Sandy’s Surge Topped by ‘Rogue’ 1950 Storm in Some Areas
In November 1950, a freak storm spawned a record storm surge in Atlantic City and a near-record surge at Sandy Hook.
Damaging winds gusted to a record 108 mph in Newark and 94 mph in New York City, while southern states endured record low temperatures and crop damage. The storm dumped heavy rain in New Jersey and up to 57 inches of snow in the central Appalachians, killing nearly 400 people across the region, according to federal reports.
Luckily, the largely forgotten storm arrived around low tide in most of the New York-New Jersey coastal area, averting catastrophic flooding akin to what happened during Superstorm Sandy on Oct. 29, 2012.
“That was a very severe storm,” said Arielle Catalano, a doctoral student studying atmospheric science at Rutgers University. “For the most part, the public these days doesn’t know how serious that storm was. They just look at Sandy as being an anomaly.”
Although it has largely slipped from memory, researchers at Rutgers believe there is a lot to learn from the 1950 storm and others like it.

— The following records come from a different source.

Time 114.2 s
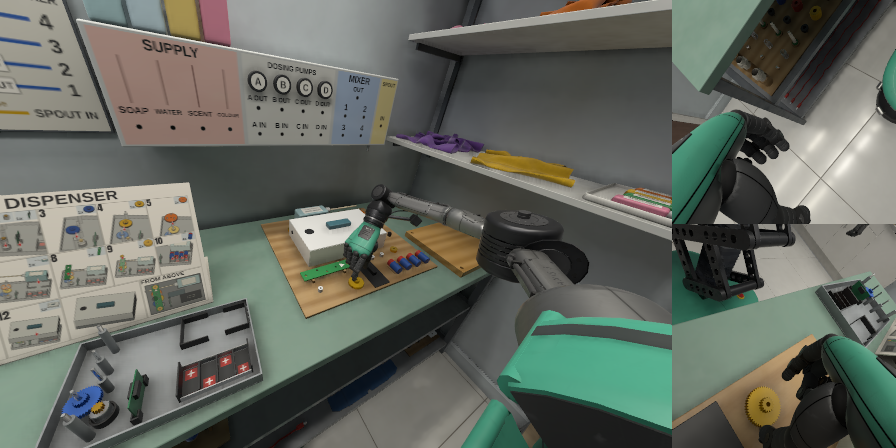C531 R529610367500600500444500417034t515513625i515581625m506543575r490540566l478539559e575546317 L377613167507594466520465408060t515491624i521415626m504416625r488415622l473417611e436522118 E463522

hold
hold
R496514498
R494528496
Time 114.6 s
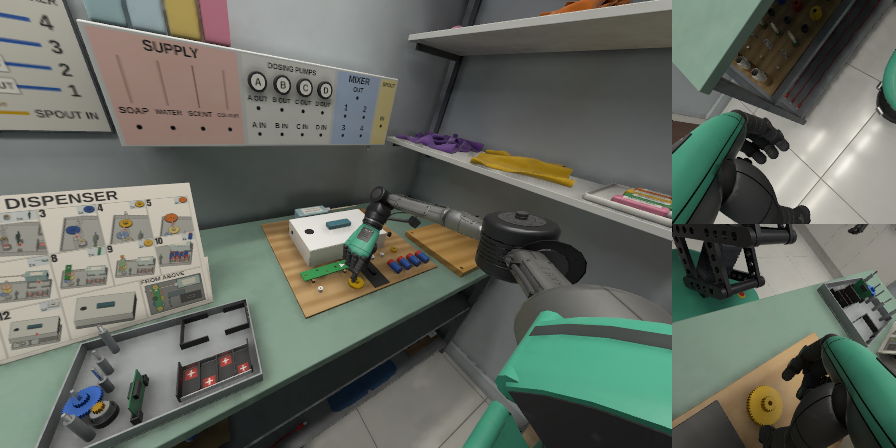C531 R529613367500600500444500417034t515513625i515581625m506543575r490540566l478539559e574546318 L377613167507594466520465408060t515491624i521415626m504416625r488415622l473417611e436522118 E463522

Catalano and Anthony J. Broccoli, professor and chair of Rutgers’ Department of Environmental Sciences, are studying weather systems known as extratropical cyclones or nontropical storms, and the storm surges they have generated along the northern East Coast. The researchers are looking at several hundred events since the early 1900s by examining tide gauge records from The Battery—the shoreline at the tip of Manhattan—Boston, Massachusetts, and Norfolk, Virginia.
They’re trying to understand the atmospheric circulation patterns during such storms, which include nor’easters. And they’re trying to determine whether state-of-the-art climate models simulate them well enough to get an idea of what kind of unusual events may develop in the future so we can better prepare for them, Broccoli said.

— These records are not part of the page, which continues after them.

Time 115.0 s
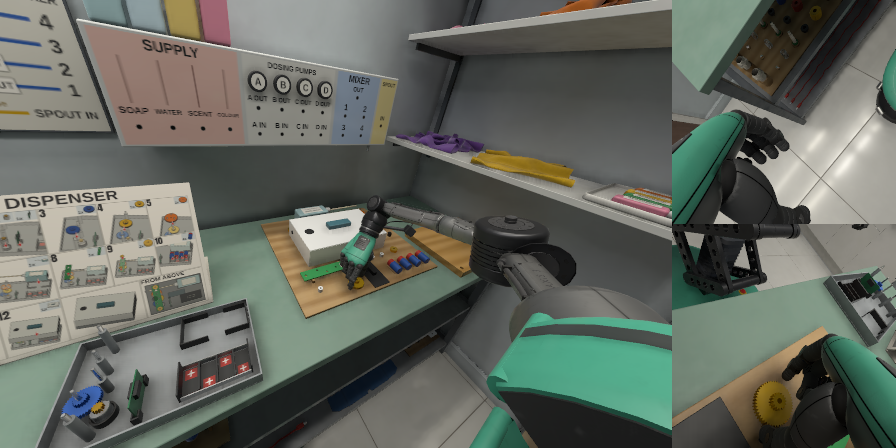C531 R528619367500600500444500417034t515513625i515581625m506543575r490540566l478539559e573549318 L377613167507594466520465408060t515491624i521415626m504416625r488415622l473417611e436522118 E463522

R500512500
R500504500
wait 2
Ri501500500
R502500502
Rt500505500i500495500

The scientists also want to look into whether nor’easters and other storms that form outside of tropical areas will change in a warming climate, and that’s a complex issue.
“Some studies suggest that extratropical cyclones will become more intense in a warming climate,” Broccoli. “Other studies suggest that storm tracks will shift, possibly increasing the intensity of storms or the frequency of intense storms in some areas and vice versa in other areas.”
He added: “The baseline for coastal flooding will change because of sea-level rise. So even if nothing about storms changed meteorologically, their impacts will be greater. Their meteorological characteristics may also change.”
After it ended, the freak Thanksgiving weekend winter storm in 1950 was called “one of the most destructive storms ever recorded in (the) northeast United States,” according to an article in the federal Monthly Weather Review.
The storm—now known as the Great Appalachian Storm of 1950—arose from a small area of low pressure over North Carolina and western Virginia. It evolved into strong low pressure over Ohio and, combined with strong high pressure over Canada’s Labrador region, helped generate high winds in the northeastern U.S., the article says.
“The strong onshore winds caused excessively high tides and flooding in some cities in Connecticut and New Jersey,” the article says. Some areas reported more damage than during the unnamed 1938 and 1944 hurricanes.
According to Broccoli, the storm surge generated by the 1950 storm is the second-highest on record at Sandy Hook and The Battery, and ranks first at Atlantic City. The surge does not include the astronomical tide, which ranges from high to low daily. High tide can be at least several feet higher than low tide, and Sandy arrived around high tide during a full moon, when tides are higher than normal.
In Atlantic City, the storm surge hit 5.7 feet during the 1950 storm – a foot higher than Sandy’s surge, according to Broccoli. At Sandy Hook, the surge reached 7.9 feet, only a foot shy of Sandy’s. At The Battery, the surge hit 7.5 feet versus 9.4 feet during Sandy.
“It occurred at low tide, but what if it had occurred at high tide?” Catalano said. “Then what? It’s a very interesting question.”
David A. Robinson, professor of geography at Rutgers and the New Jersey state climatologist, said the remarkable rogue storm in many respects was “forgotten because it wasn’t a classic nor’easter. It wasn’t a storm that brought massive river flooding. It didn’t hit the Atlantic coastal beaches in New Jersey as much as it hit Delaware Bay and New York Harbor. But it shows how vulnerable the Jersey Shore is to a period of persistent onshore winds.”